Os guerreiros de oração, entretanto, não eram, não foram e não são unanimidade. Durante a década de 90 impressionavam, provocavam divisões, e, por não serem moderados em suas posturas, assustavam. Mas, também, atraíam, despertavam interesses e principalmente constituíam uma corrente espiritual mais forte que conotava maior veracidade e compromisso com a religiosidade.

As reações causadas naqueles que ficavam sabendo dos supostos sinais variavam. Desde ojeriza à busca pela inserção ou experienciação na corrente espiritual. Conta-se que quem não fosse guerreiro, mas conseguisse particiar de uma vigília, tornava-se guerreiro mesmo sem ter participando de um retiro.

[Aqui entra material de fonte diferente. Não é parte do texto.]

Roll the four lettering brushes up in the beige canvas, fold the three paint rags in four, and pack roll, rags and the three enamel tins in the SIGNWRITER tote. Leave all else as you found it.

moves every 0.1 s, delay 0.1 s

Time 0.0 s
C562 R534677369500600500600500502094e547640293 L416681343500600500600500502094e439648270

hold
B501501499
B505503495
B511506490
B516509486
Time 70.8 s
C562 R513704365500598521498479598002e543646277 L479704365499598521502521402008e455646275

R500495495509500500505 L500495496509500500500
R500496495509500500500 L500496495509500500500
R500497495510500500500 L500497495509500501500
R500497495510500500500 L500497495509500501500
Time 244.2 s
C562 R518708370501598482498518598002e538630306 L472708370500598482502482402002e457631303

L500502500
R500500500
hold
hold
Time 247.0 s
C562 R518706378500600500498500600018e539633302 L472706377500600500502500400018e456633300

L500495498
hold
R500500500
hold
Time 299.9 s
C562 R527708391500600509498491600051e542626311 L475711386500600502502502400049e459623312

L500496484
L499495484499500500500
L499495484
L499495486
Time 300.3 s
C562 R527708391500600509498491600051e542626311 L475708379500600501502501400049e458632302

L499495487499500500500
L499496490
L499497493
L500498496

Muitas são as histórias das vigílias de oração. Quando do período do trabalho de campo, constatou-se o contentamento nas pessoas por relembrarem o período da década de 90 e do avivamento em Sapucaia que, segundo eles, não se está mais vivendo. Numa entrevista feita com Bob, ao ser perguntado sobre o período do ardor carismático respondeu:

Sim, nós chamávamos esse tempo de Tempos de Avivamento, dos Guerreiros de Oração. [...] ...um tempo de grande derramamento do Espírito Santo, o pentecostes genuíno do século X se concretizou nas nossas vidas nesta época. [...] É tão relembrado que eu, como missionário nos dias atuais, vivo minha vida espiritual baseada neste período. Só consigo me sustentar nos tempo de hoje dentro desta missão por eu ter um dia vivido este avivamento, hoje a memória desperta a todo instante a vida dos “Guerreiros de Oração” como referência para quem quer resistir aos dias que virão87.

Conta-se que a efervescência se foi, mas as vigílias ainda ocorrem principalmente com integrantes do Grupo Cristo Redentor e do Grupo Água Viva. José Augusto confirma esta constatação afirmando que “em alguns grupos houve a tentativa de conservar a essência como o Batismo, o fervor e a oração do monte, como é o caso do Cristo Redentor” 88.

O grupo Cristo Redentor traz a prática das vigílias nos montes desde a década de 90. Atualmente a prática se tornou parte integrante das atividades dos “servos” do grupo de intercessão. O dia de suas atividades ocorre às terças-feiras, das 20 às 22 horas, sendo que uma vez por mês reúnem-se no monte para fazerem a vigília.

Ainda com relação ao Grupo Cristo Redentor, ocorre também que José Augusto e alguns outros integrantes, semanalmente, após a reunião no Grupo de Intercessão às terças-feiras, dirigirem-se ao monte para lá realizarem uma vigília por duas horas de oração. Essa prática ocorre devido a uma revelação dada por José Augusto no ano de 2010 em que o “Senhor” estaria pedindo àqueles que sentissem no coração vigílias de oração após os Grupos de Intercessão, com a promessa de que Ele os revestiria de poder.